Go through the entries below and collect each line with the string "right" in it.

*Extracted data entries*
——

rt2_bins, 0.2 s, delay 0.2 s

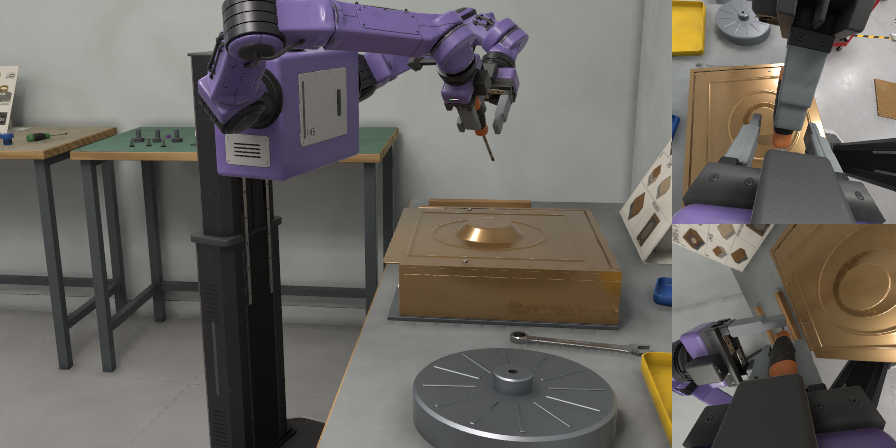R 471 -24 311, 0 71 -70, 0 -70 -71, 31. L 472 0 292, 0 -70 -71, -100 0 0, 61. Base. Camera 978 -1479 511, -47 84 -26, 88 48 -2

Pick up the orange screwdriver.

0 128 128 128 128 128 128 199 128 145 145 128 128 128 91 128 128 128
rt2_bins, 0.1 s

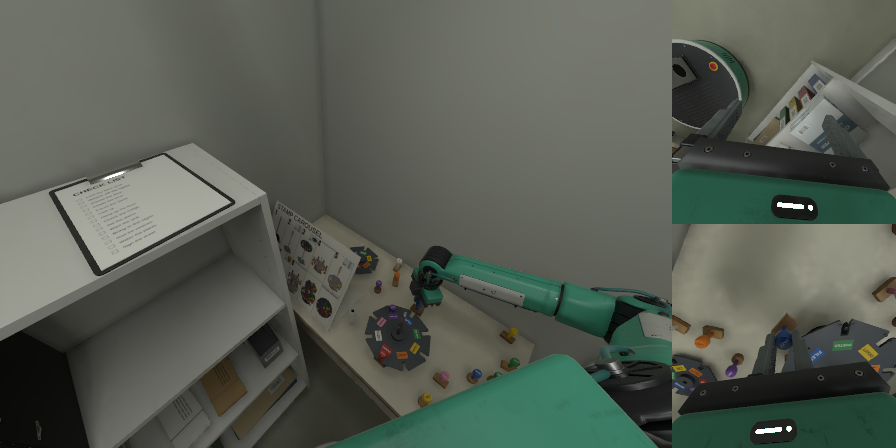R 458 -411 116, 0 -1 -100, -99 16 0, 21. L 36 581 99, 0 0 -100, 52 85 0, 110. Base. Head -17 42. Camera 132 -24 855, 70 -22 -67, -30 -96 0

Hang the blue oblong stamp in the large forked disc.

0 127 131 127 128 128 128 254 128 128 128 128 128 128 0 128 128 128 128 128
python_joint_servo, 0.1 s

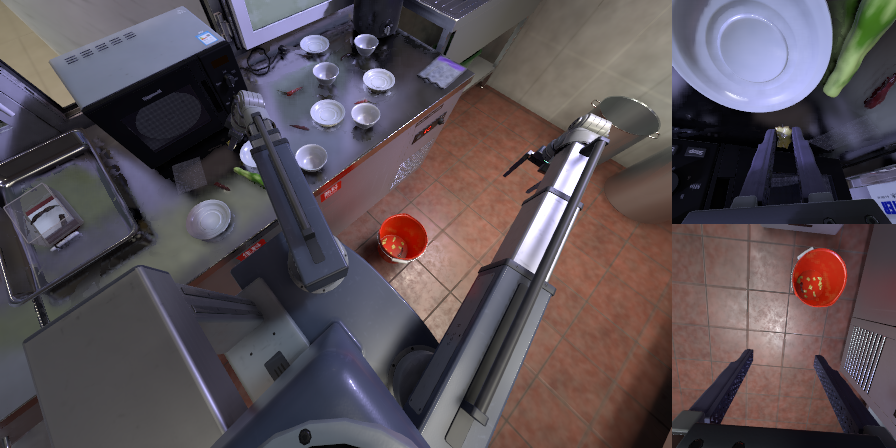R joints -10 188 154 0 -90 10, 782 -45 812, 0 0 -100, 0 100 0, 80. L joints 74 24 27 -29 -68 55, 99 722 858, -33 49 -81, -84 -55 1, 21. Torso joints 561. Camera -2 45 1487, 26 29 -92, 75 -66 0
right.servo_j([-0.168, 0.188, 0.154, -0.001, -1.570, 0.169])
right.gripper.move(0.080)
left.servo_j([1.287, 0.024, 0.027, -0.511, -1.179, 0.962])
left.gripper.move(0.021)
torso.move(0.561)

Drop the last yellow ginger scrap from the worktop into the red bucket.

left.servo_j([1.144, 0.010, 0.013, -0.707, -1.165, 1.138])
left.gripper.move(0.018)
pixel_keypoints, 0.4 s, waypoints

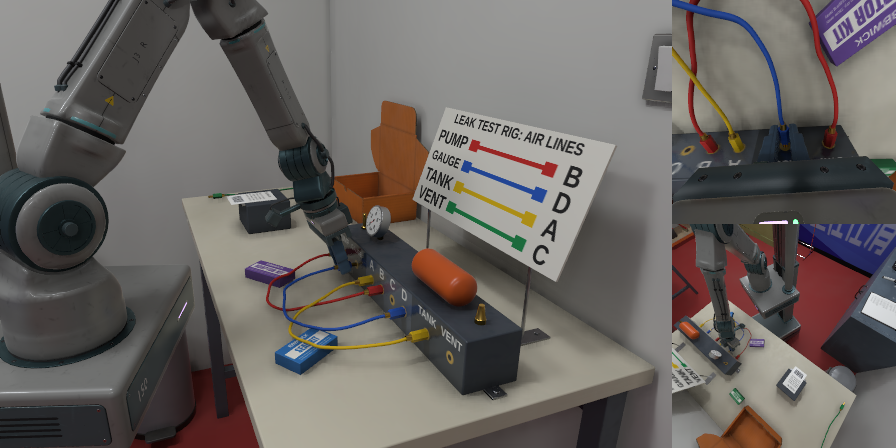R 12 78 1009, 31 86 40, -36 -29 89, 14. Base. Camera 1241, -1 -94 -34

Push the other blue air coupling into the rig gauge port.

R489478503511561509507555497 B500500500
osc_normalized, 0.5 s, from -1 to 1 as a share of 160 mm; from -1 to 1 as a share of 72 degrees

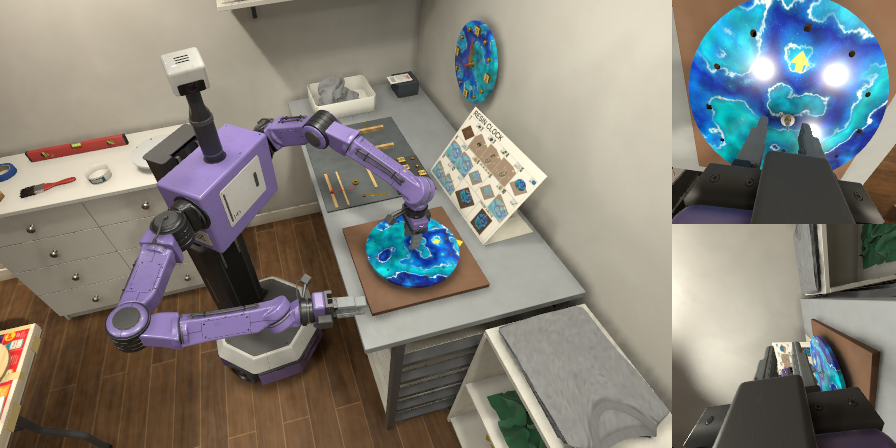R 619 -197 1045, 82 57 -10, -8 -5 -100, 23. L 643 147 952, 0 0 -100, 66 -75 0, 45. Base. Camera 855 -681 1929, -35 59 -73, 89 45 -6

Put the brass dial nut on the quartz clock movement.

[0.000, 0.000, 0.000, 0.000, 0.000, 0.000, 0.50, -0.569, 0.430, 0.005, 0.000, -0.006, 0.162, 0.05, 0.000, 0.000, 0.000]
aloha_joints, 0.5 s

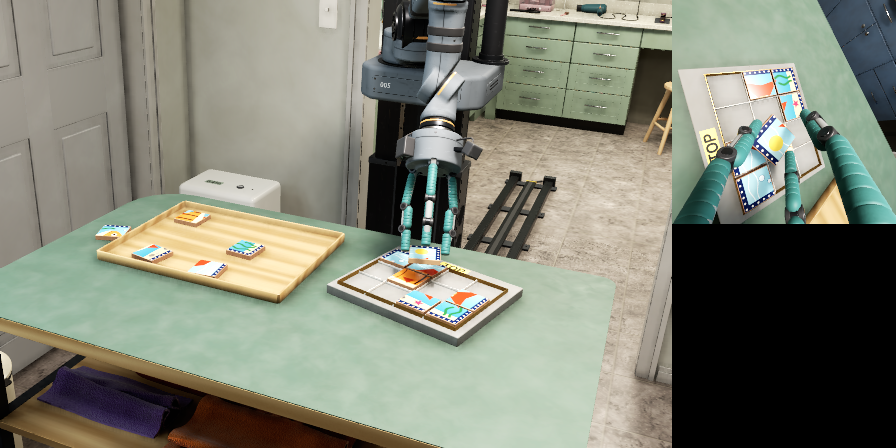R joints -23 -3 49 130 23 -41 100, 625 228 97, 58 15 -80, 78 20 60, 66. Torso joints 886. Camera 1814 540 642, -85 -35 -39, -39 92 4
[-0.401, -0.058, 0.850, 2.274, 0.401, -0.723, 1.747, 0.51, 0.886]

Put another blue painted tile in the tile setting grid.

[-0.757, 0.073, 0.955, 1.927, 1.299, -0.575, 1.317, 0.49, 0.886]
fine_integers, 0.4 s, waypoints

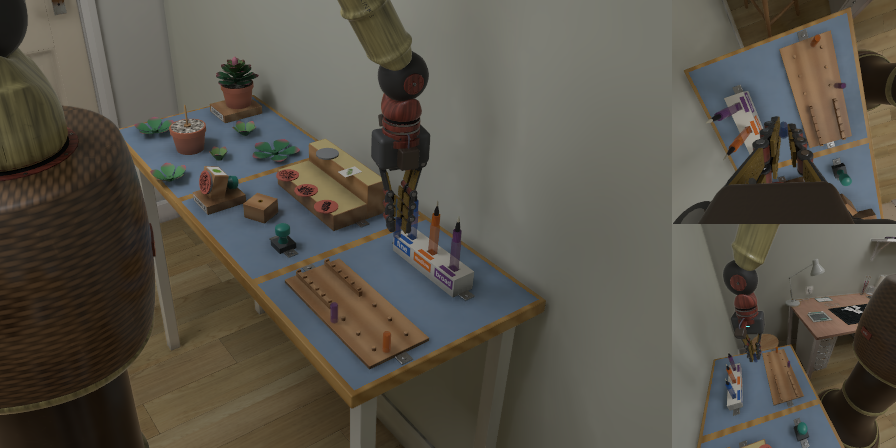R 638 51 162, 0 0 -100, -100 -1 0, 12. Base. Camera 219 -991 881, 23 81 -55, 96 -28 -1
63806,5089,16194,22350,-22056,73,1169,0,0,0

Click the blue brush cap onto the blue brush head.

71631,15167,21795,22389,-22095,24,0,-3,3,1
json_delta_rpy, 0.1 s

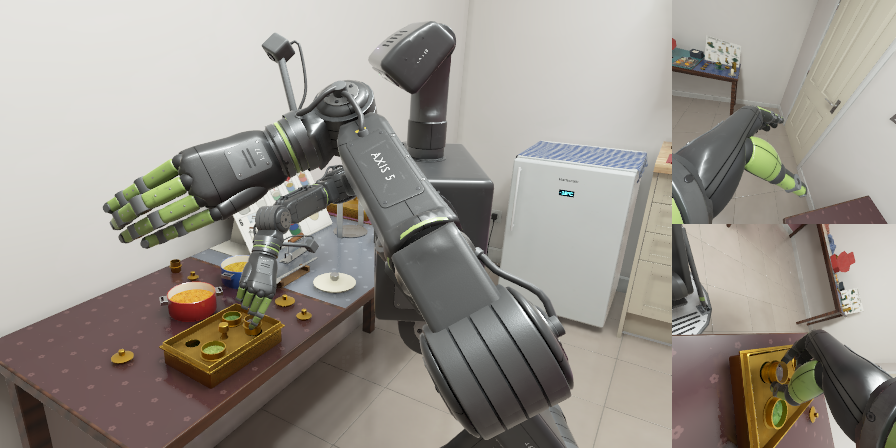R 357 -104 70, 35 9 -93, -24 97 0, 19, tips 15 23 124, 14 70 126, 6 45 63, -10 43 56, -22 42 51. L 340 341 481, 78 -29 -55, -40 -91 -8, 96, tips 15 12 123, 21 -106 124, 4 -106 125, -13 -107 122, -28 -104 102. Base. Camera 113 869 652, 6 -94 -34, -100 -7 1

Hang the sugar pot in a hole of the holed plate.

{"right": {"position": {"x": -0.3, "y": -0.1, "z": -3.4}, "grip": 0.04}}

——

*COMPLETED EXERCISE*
right.servo_j([-0.168, 0.188, 0.154, -0.001, -1.570, 0.169])
right.gripper.move(0.080)
{"right": {"position": {"x": -0.3, "y": -0.1, "z": -3.4}, "grip": 0.04}}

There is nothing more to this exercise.